It’s an urgent situation, because Professor Goffman’s book shows clearly that the microeconomics of a life on the run are grim indeed.
This is the closing paragraph of Tyler Cowen’s excellent piece, “The Financial Hazards of a Fugitive Life,” New York Times, June 1, 2014 (print). Tyler’s article is a review of Alice Goffman, On the Run: Fugitive Life in an American City.
Although, as Tyler notes, Goffman doesn’t highlight the drug war, Tyler does:
The book can be read as an indictment of the war on drugs, though Professor Goffman doesn’t stress this implication. People who run afoul of drug laws face economic burdens and losses of liberty that are extremely destructive and go well beyond the risk of a prison sentence. The author refers to the American ghetto as “one of the last repressive regimes of the age.” Current drug laws have helped to create and maintain these social structures without appearing to have done much to limit substance abuse.
An excerpt from Goffman’s piece, “The Fugitive Life,” in the New York Times the same day:
A few weeks after Eddie turned 14, an officer stopped him outside the corner store, patted him down and found a nickel bag of crack in the lining of his jeans. When the officer reached for his handcuffs, Eddie fled, losing the officer in the alleyways. In the escape, Eddie scaled a fence and landed badly. He walked into his grandmother’s house panting and clutching his right forearm, the bone exposed. I had been sitting with his grandmother that afternoon and saw Eddie come through the door.
Back to Tyler:
For all the recent talk of a surveillance state created through the National Security Agency, an oppressive low-tech surveillance state has been in place for decades — and it’s been directed at many of America’s poorest people.

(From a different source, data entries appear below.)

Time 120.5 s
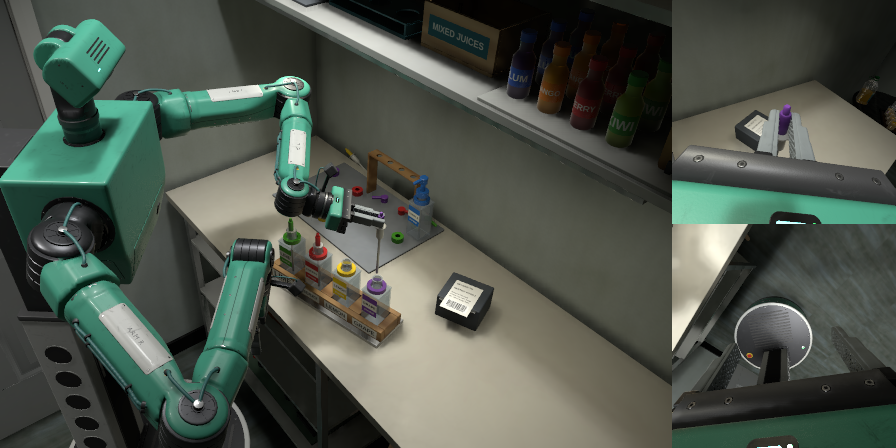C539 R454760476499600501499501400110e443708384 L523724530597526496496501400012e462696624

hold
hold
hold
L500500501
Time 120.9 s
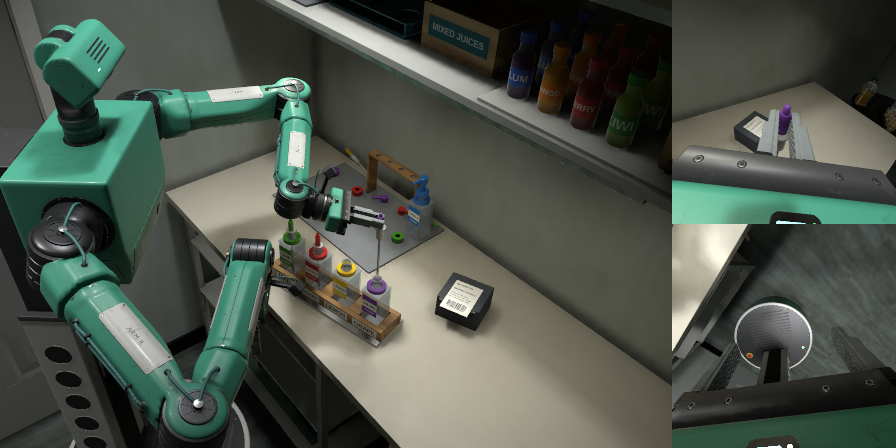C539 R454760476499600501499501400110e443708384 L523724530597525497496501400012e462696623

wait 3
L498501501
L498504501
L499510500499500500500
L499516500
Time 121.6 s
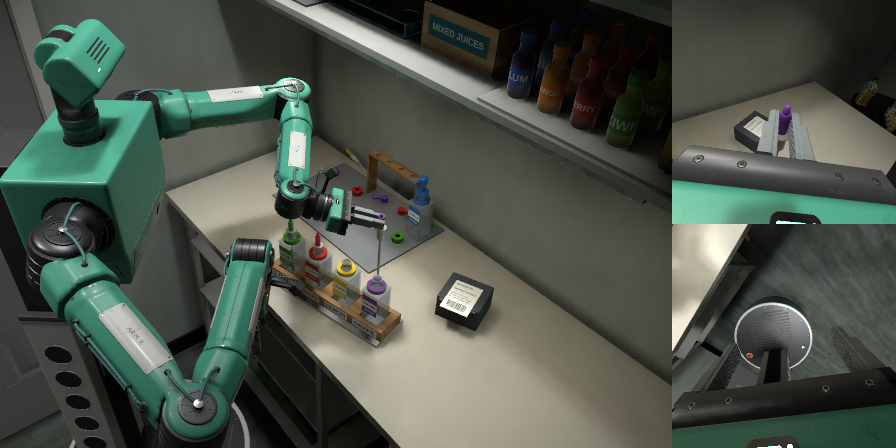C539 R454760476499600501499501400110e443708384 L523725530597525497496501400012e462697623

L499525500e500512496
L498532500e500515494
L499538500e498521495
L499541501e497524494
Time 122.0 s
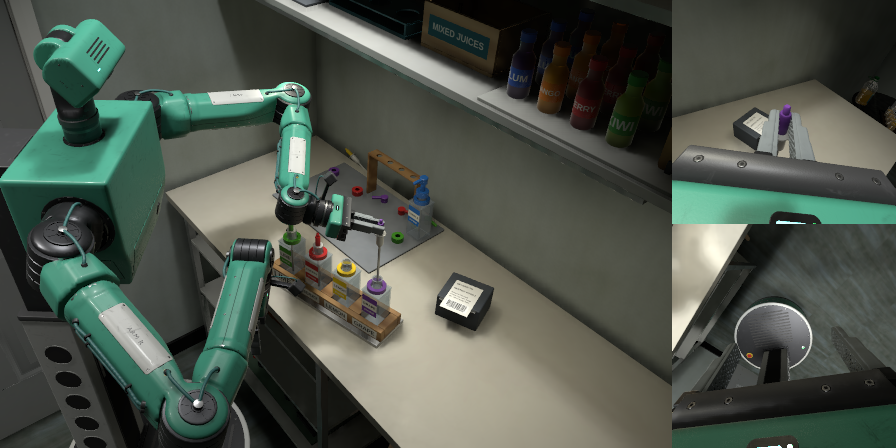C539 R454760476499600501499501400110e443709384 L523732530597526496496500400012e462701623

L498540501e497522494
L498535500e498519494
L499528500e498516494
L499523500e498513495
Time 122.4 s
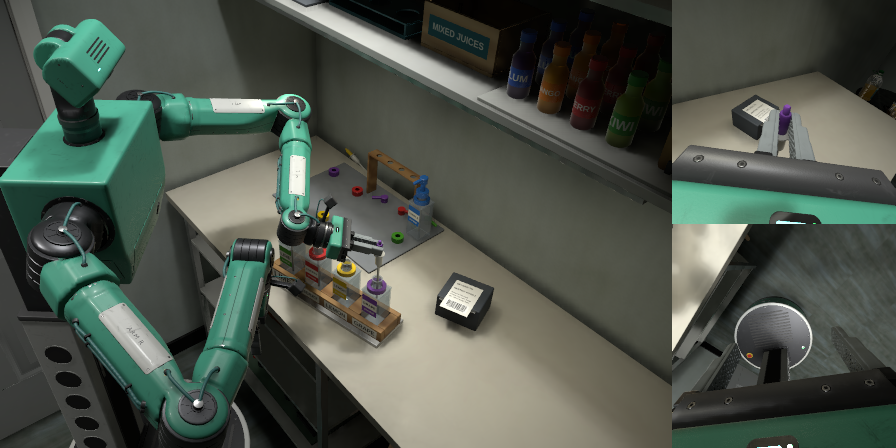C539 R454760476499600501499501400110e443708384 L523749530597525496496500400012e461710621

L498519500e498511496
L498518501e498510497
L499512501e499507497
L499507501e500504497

As every friend or relative becomes a potential informant, cooperation plummets and life degenerates into a day-to-day struggle to remain outside the reaches of the law. Professor Goffman offers a chilling portrait of tactics used to encourage relatives to turn in possible lawbreakers: For example, the police may tell mothers that if they don’t report their errant men, the authorities will yank their children, a threat that may be backed by a charge of harboring or aiding and abetting a fugitive. “Squealing” thus becomes more likely. A community becomes divided between those who are on the clean side of the law and those who are not. And trust breaks down in personal relationships.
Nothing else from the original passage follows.